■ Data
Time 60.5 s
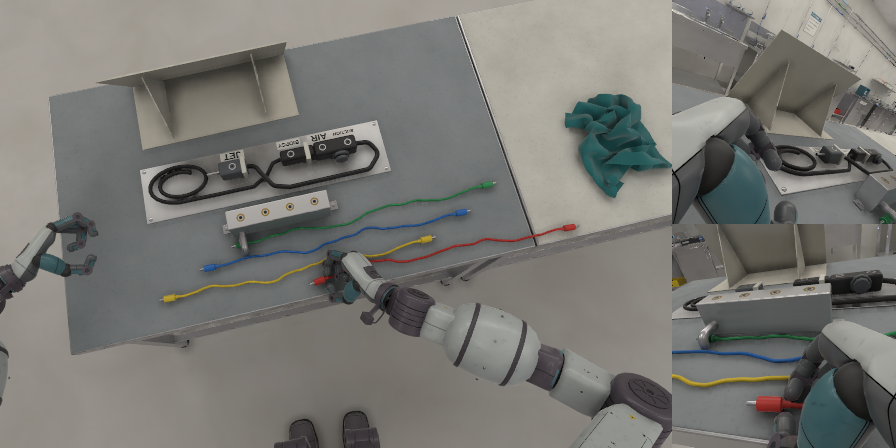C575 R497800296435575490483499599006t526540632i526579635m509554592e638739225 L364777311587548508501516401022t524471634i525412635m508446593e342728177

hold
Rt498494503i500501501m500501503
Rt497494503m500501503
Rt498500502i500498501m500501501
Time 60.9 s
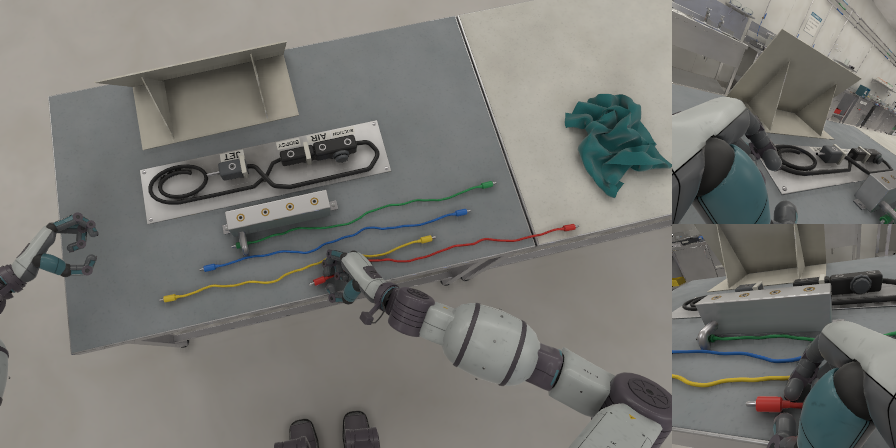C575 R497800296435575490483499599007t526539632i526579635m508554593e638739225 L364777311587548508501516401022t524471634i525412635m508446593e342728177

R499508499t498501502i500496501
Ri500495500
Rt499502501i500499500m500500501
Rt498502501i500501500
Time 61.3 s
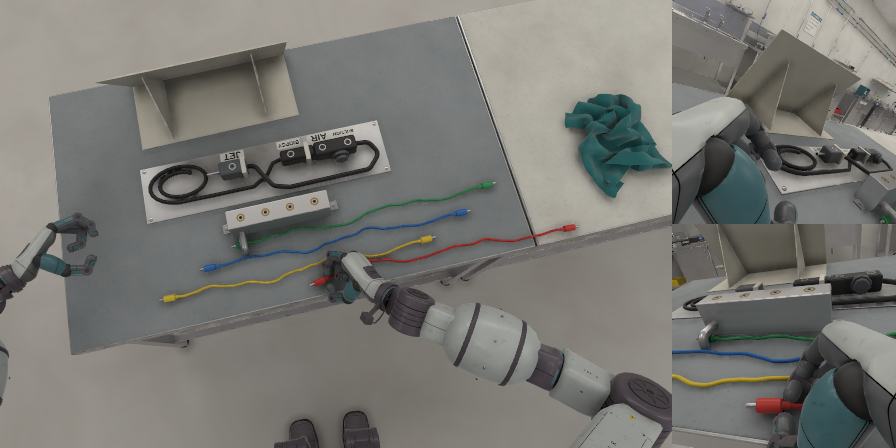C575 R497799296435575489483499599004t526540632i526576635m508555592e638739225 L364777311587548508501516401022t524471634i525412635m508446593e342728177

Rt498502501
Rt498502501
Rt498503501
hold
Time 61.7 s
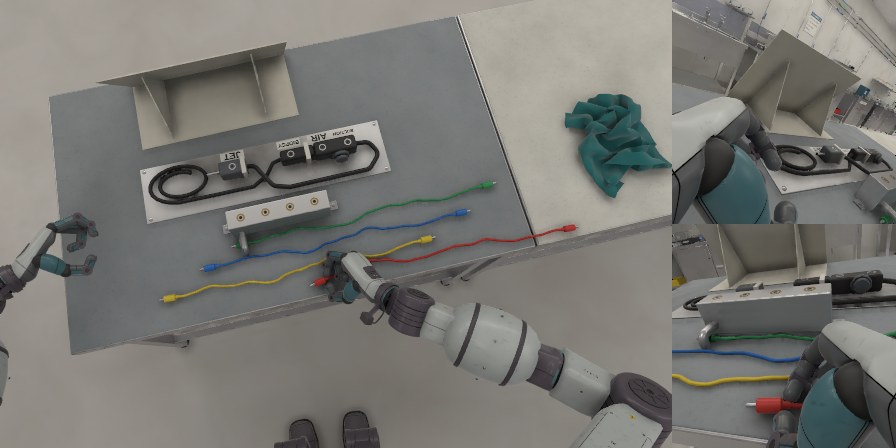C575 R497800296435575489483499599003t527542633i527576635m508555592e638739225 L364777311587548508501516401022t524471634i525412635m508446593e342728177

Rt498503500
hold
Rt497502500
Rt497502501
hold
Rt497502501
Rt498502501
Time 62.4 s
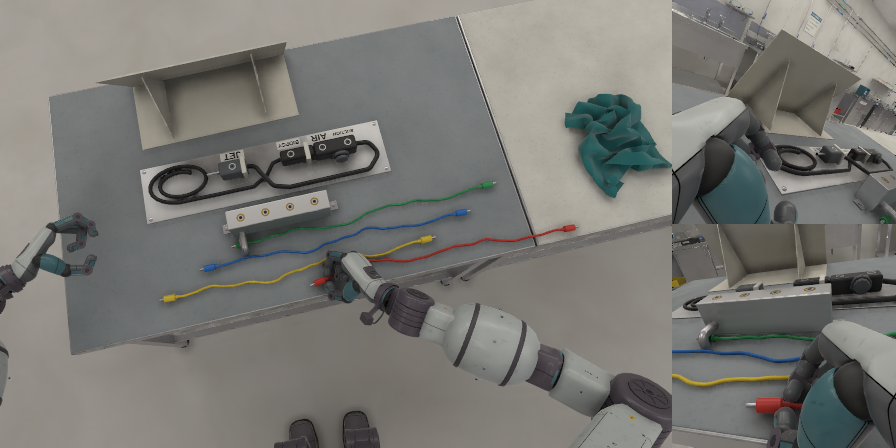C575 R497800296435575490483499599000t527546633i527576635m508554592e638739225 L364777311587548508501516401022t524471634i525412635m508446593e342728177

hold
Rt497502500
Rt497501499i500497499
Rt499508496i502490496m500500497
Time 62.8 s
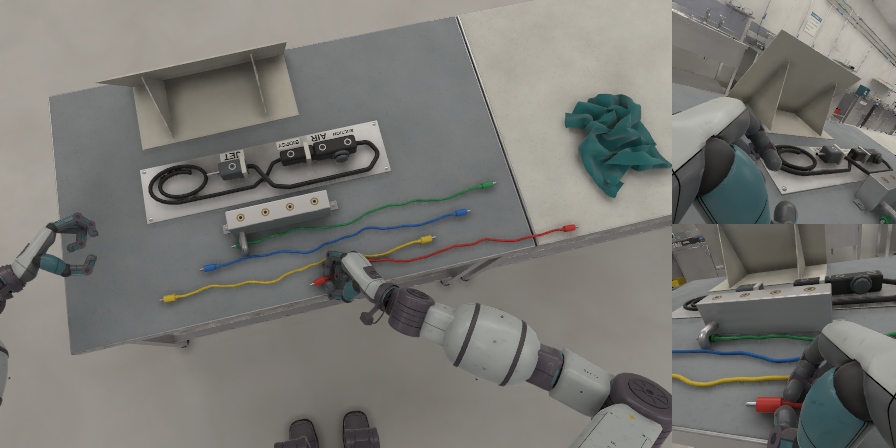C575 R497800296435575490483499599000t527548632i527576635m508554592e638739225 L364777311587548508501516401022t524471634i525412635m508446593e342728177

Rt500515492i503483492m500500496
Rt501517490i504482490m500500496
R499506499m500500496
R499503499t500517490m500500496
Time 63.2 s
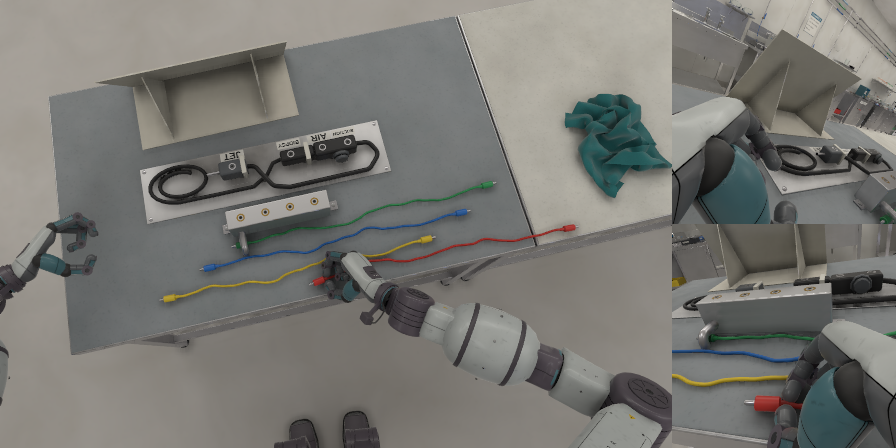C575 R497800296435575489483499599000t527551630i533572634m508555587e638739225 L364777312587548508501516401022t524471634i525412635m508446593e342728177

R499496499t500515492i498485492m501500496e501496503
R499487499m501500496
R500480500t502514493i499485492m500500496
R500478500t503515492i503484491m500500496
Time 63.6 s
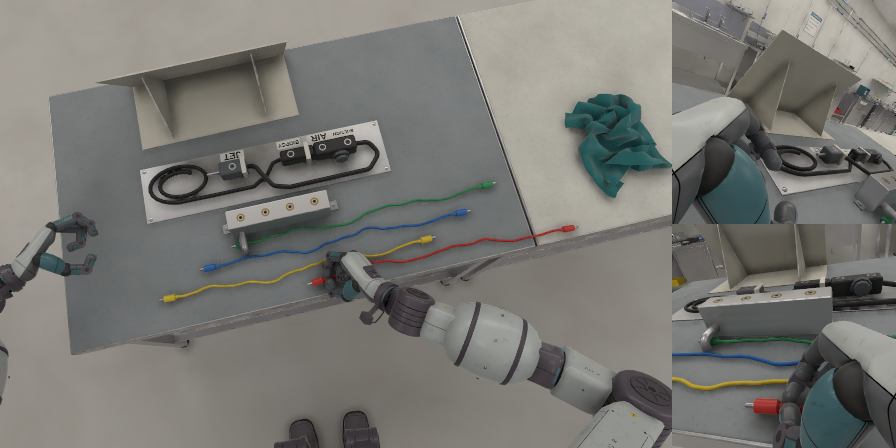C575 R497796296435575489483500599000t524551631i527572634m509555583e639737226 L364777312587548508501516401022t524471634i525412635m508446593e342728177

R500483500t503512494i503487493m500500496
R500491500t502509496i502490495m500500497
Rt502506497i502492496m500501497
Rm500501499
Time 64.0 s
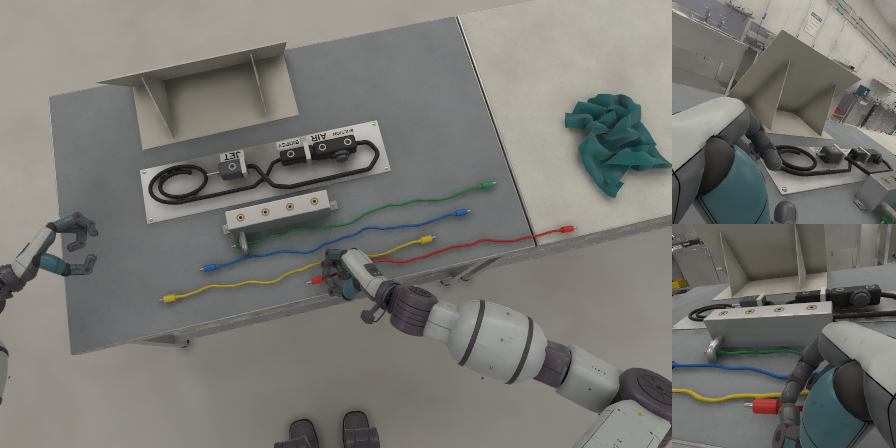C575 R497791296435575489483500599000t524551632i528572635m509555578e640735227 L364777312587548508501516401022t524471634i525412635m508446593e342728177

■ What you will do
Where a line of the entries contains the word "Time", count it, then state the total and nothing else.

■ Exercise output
9